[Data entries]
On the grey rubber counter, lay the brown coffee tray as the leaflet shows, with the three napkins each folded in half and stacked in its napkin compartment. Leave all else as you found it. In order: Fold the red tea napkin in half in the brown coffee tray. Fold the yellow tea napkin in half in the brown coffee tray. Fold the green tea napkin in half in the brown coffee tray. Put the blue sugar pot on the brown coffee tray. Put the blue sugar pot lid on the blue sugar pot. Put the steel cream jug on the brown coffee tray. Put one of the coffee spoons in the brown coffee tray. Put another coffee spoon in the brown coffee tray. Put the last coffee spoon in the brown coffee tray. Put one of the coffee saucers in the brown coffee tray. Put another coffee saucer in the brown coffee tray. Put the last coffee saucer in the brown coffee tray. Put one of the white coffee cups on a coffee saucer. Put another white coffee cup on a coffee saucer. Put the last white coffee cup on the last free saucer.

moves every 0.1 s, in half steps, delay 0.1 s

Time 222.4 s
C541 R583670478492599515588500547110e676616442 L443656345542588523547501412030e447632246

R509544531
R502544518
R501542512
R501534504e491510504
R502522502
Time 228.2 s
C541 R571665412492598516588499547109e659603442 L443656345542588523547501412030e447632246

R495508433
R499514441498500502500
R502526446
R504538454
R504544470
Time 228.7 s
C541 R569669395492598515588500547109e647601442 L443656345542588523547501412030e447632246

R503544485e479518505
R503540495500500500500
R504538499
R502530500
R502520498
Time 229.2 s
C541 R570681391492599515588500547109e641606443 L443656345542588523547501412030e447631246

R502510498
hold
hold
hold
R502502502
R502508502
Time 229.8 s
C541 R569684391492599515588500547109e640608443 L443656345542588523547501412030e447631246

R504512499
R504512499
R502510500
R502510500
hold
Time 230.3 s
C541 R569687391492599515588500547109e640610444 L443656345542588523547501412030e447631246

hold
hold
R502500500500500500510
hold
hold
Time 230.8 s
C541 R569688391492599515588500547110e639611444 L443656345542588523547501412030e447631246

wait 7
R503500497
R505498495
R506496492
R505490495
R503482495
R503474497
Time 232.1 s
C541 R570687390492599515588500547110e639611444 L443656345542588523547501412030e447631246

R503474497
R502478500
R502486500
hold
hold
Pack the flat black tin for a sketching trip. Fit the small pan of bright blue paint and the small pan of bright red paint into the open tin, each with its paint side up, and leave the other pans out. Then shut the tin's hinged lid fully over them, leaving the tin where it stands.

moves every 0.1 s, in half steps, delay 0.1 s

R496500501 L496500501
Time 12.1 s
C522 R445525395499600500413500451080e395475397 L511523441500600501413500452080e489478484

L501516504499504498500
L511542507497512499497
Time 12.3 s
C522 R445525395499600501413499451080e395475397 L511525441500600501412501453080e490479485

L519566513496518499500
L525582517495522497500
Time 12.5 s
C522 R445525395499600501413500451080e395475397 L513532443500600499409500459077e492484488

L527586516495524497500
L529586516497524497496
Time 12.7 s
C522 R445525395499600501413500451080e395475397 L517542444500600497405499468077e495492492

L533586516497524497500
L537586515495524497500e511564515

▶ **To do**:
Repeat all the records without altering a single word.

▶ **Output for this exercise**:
On the grey rubber counter, lay the brown coffee tray as the leaflet shows, with the three napkins each folded in half and stacked in its napkin compartment. Leave all else as you found it. In order: Fold the red tea napkin in half in the brown coffee tray. Fold the yellow tea napkin in half in the brown coffee tray. Fold the green tea napkin in half in the brown coffee tray. Put the blue sugar pot on the brown coffee tray. Put the blue sugar pot lid on the blue sugar pot. Put the steel cream jug on the brown coffee tray. Put one of the coffee spoons in the brown coffee tray. Put another coffee spoon in the brown coffee tray. Put the last coffee spoon in the brown coffee tray. Put one of the coffee saucers in the brown coffee tray. Put another coffee saucer in the brown coffee tray. Put the last coffee saucer in the brown coffee tray. Put one of the white coffee cups on a coffee saucer. Put another white coffee cup on a coffee saucer. Put the last white coffee cup on the last free saucer.

moves every 0.1 s, in half steps, delay 0.1 s

Time 222.4 s
C541 R583670478492599515588500547110e676616442 L443656345542588523547501412030e447632246

R509544531
R502544518
R501542512
R501534504e491510504
R502522502
Time 228.2 s
C541 R571665412492598516588499547109e659603442 L443656345542588523547501412030e447632246

R495508433
R499514441498500502500
R502526446
R504538454
R504544470
Time 228.7 s
C541 R569669395492598515588500547109e647601442 L443656345542588523547501412030e447632246

R503544485e479518505
R503540495500500500500
R504538499
R502530500
R502520498
Time 229.2 s
C541 R570681391492599515588500547109e641606443 L443656345542588523547501412030e447631246

R502510498
hold
hold
hold
R502502502
R502508502
Time 229.8 s
C541 R569684391492599515588500547109e640608443 L443656345542588523547501412030e447631246

R504512499
R504512499
R502510500
R502510500
hold
Time 230.3 s
C541 R569687391492599515588500547109e640610444 L443656345542588523547501412030e447631246

hold
hold
R502500500500500500510
hold
hold
Time 230.8 s
C541 R569688391492599515588500547110e639611444 L443656345542588523547501412030e447631246

wait 7
R503500497
R505498495
R506496492
R505490495
R503482495
R503474497
Time 232.1 s
C541 R570687390492599515588500547110e639611444 L443656345542588523547501412030e447631246

R503474497
R502478500
R502486500
hold
hold
Pack the flat black tin for a sketching trip. Fit the small pan of bright blue paint and the small pan of bright red paint into the open tin, each with its paint side up, and leave the other pans out. Then shut the tin's hinged lid fully over them, leaving the tin where it stands.

moves every 0.1 s, in half steps, delay 0.1 s

R496500501 L496500501
Time 12.1 s
C522 R445525395499600500413500451080e395475397 L511523441500600501413500452080e489478484

L501516504499504498500
L511542507497512499497
Time 12.3 s
C522 R445525395499600501413499451080e395475397 L511525441500600501412501453080e490479485

L519566513496518499500
L525582517495522497500
Time 12.5 s
C522 R445525395499600501413500451080e395475397 L513532443500600499409500459077e492484488

L527586516495524497500
L529586516497524497496
Time 12.7 s
C522 R445525395499600501413500451080e395475397 L517542444500600497405499468077e495492492

L533586516497524497500
L537586515495524497500e511564515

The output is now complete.